Our initial attempt at achieving this was to add “exception markers” to
function calls and definitions that indicate that a function might not
return because it may throw an exception. We used a query symbol ? to
indicate this uncertainty.
The same marker is applied both to the definition of the function
function Memory::Write8?(address : Bits(64), value : Bits(8));
and to calls to the function
Memory::Write8?(SP-1, data); // write 'data' to stack
SP := SP - 1;
We think that this provides a precise but subtle hint that additional control flow could occur here without adding so much noise that it detracts from understanding the overall flow.
As we were explaining this to other engineers though, we got a useful bit of feedback about code like this
if mod == 0b11 then
Report_Illegal_Instruction?();
endif;
// rest of instruction here
Rich pointed out that it was useful to know that the function Report_Illegal_Instruction would never return
because then the reader knows that the rest of the instruction does not have to worry about the mod == 0b11 case.
Based on this feedback, we tweaked the design to use two different exception markers.
For functions that might throw an exception but can return, we continue to use the ? exception marker.
And, for functions that always throw an exception and never return, we use the ! exception marker.
This changes the above code to look like this
if mod == 0b11 then
Report_Illegal_Instruction!();
endif;
// rest of instruction here
and, of course, the definition of the Report_Illegal_Instruction function uses the matching ! marker as well.
Evaluation order
One other tricky feature of exceptions is their interaction with evaluation order.
For example, if the call F?(x) would generate one kind of exception and the call G?(y) would generate a different exception, the reader may wonder which exception would be generated by this expression
G?(y) + F?(x)
The conventional solution to this problem is to define that the evaluation order is strictly left-to-right.
The result is well-defined but it is a bit subtle and readers may
miss the importance of the order or an engineer may clean up the code
to read F?(x) + G?(y) without appreciating that this changes the meaning
of the code.
Of course, the problem is not just caused by exceptions.
If the function F modifies a global variable that the function G reads from, then the evaluation order would affect the behavior of the expression.
Runtime checks
Any language that aims to be memory safe or robust will insert runtime checks to check for issues such as exceeding array bounds.
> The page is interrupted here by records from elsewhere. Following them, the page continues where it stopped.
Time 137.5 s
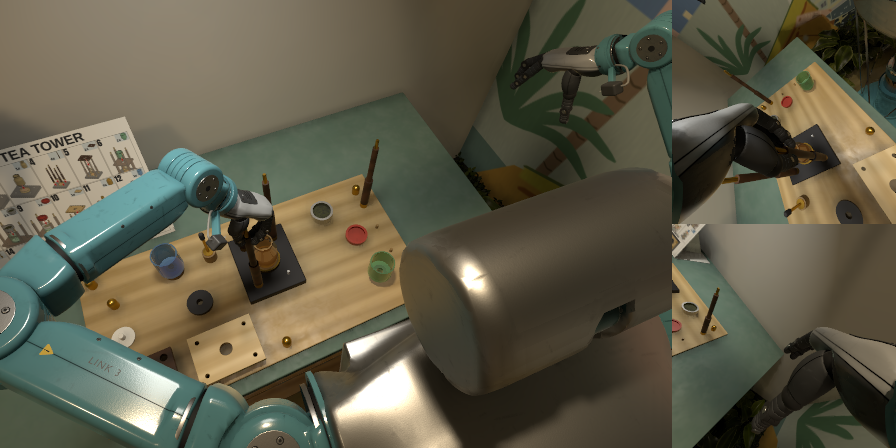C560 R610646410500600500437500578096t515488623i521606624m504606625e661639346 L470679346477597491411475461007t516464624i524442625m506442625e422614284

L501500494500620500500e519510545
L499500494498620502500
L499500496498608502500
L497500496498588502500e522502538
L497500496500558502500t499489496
Here are some of the checks we perform
| Where | Check |
|---|---|
| Divide/Remainder | Division by zero |
/ and % |
Negative operands |
| Array index | Index out of bounds |
| Bitslice | Slice out of bounds |
| Asserts | Assertion failure |
| Std::Unreachable | Executing this function |
| Case statement | No pattern matched |
| Assignment | Integer is not in set |
| Function call | Integer is not in set |
| Function return | Integer is not in set |
The first few checks are obvious but some of the others require some explanation
Set type assignments
The most important runtime checks are probably the set type assignment checks
that are performed on assignments, function calls and function return. If a
variable is declared with a set type such as {8, 16, 32} the set type assignment
checks check that the value assigned to the variable is one of the allowed values.
Note that these set type checks also handle many of the restrictions on standard
library functions such as requiring that left and right shift functions
don’t shift by a negative distance. That is, x << (-1) is not allowed.
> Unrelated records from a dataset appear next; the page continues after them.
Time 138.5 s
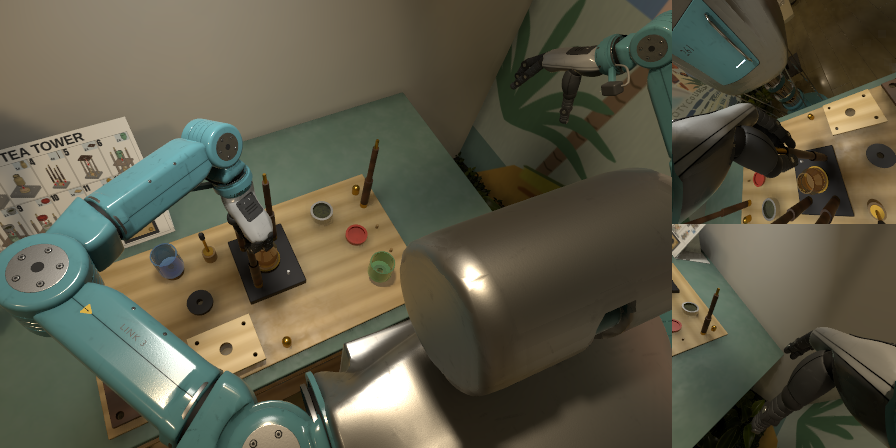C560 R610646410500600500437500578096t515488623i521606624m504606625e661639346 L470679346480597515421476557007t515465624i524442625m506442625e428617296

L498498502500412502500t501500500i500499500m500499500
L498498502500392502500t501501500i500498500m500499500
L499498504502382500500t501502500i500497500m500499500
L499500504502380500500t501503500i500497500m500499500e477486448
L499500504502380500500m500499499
Case behavior if no pattern is matched
The most surprising is probably the case statement check.
Consider what should happen in a case statement if none of the arms of the case
statement match. For example, consider what should happen if size == 64.
case size of
when 8 => AL := Zeros(8);
when 16 => AX := Zeros(16);
when 32 => EAX := Zeros(32);
endcase
In many languages such as C, the default behavior if no arms match is to do nothing. We think that this behavior can cause surprises: nothing in the code prompts readers to think about the 64 case and it is also easy for authors to forget to consider a case. We decided that it would be better if the default behavior was to report an error: if the desired behavior is to do nothing, then the code should explicitly say so.
case size of
when 8 => AL := Zeros(8);
when 16 => AX := Zeros(16);
when 32 => EAX := Zeros(32);
when 64 => // do nothing
endcase
Std::Unreachable
It is sometimes useful to emphasize to the reader that some condition cannot occur.
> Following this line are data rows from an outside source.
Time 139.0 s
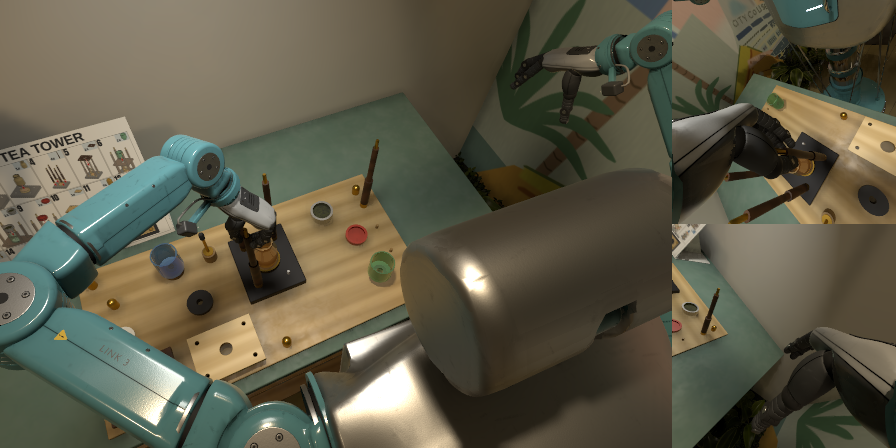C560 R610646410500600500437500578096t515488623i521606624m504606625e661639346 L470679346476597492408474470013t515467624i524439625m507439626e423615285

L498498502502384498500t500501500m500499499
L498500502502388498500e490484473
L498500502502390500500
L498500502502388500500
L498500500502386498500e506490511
For example, in this function, the set type on operand_size is sufficient to
guarantee that the case statement will always match one of the first two arms.
But, in this case, we felt that the reader might not notice that it is impossible
and might waste time wondering what would happen so we add a call to Std::Unreachable
to make it clear that this case is impossible.
function CET::Check_Return_RIP?(operand_size : {16, 32, 64}, new_rip : Bits(64)) -> SSP_Type
begin
case operand_size of
when 16, 32 =>
// 5 lines of code omitted
when 64 =>
// 5 lines of code omitted
otherwise =>
Std::Unreachable();
endcase;
end
Logically, calling Std::Unreachable(); is equivalent to assert False; but
the name indicates more clearly that this line should not be executed.
Also, having a dedicated function name makes it easier to generate good tooltip
messages in a website, easier to search for, easier to generate good error messages
when we test the specification, etc.
We have one other similar function that we are using while developing the specification. We use this to indicate that we are aware that some functionality is missing which is helpful when testing, debugging and reviewing the specification.
function Unimplemented_Feature(name : String);
Of course, this will not be called in the final specification but it is useful during the multi-year process of developing a specification of the Intel Architecture.
Runtime failure is not an exception
Languages with exception catching support usually make it possible to catch runtime errors. They do this because they want programs to be robust and to be able to recover if an unexpected situation occurs.
We think that unexpected situations that are not handled safely indicate a gap or bug in the specification. Attempting to recover would be the wrong thing. Instead, use of the specification should halt and the user should report the issue so that the specifier can clarify what should happen in that situation and issue a fix for the specification.
For this reason, we do not regard failure of a runtime check to be an exception. It cannot be caught; it is always fatal. Since runtime failure should halt use of the specification, we do not have the problem seen with exceptions of hidden control flow so there is no need for exception markers to help the reader.
Summary
ISA specifications have a lot of privilege / access / virtualization checks that trigger exceptions if violated. For example, memory protection, accesses to privileged registers, executing privileged instructions, accessing virtualized assets, etc. To support this, our language provides conventional exception throwing/propagation/catching mechanisms.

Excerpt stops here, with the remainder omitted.